Le pore Pablos obéit, et, entendant la cloche sonner, accompagna le prieur à matines. Ambrosio se sentit embarrassé en entrant dans la chapelle. Le péché était pour lui une chose nouvelle, et il s’imagina que tous les yeux pouvaient lire sur son visage ses méfaits de la nuit. Il essaya de prier ; la piété n’échauffait plus son sein ; ses pensées insensiblement le ramenaient aux charmes secrets de Mathilde. Mais ce qu’il avait perdu en pureté de cœur, il le remplaça par sa sainteté extérieure.

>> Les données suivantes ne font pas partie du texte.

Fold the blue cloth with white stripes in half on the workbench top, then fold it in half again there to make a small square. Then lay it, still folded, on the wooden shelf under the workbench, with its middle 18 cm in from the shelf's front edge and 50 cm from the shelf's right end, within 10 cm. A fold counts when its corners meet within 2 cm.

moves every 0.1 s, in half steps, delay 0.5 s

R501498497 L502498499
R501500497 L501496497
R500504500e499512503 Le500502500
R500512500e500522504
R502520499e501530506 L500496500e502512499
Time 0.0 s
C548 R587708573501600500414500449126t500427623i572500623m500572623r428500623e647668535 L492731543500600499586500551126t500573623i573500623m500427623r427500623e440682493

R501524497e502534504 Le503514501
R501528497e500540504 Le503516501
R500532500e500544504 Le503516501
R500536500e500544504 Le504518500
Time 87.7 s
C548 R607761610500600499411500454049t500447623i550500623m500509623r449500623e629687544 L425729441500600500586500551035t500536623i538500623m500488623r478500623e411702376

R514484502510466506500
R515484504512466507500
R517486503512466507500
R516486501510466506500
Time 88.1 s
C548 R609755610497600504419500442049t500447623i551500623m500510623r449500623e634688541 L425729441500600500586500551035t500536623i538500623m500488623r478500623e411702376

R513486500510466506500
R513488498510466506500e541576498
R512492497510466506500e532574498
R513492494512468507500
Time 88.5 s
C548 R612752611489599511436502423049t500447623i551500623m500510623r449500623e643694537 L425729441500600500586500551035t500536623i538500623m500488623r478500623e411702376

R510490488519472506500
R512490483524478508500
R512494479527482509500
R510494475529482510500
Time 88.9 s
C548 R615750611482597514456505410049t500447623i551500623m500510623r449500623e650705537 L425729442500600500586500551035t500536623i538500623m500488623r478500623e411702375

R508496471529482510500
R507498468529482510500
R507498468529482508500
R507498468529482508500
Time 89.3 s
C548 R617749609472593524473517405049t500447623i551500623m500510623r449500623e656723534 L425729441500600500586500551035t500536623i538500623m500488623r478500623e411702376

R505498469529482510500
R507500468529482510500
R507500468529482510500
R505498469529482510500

Pour mieux couvrir son péché, il redoubla de semblants de vertu, et jamais il ne parut plus dévot que depuis qu’il avait violé ses engagements. Ainsi, sans y penser, il ajoutait l’hypocrisie au parjure et à l’incontinence. Il avait été entraîné à ces dernières erreurs par une séduction presque irrésistible ; mais en tâchant de cacher les fautes où un piège l’avait fait tomber, il en commettait une autre toute volontaire.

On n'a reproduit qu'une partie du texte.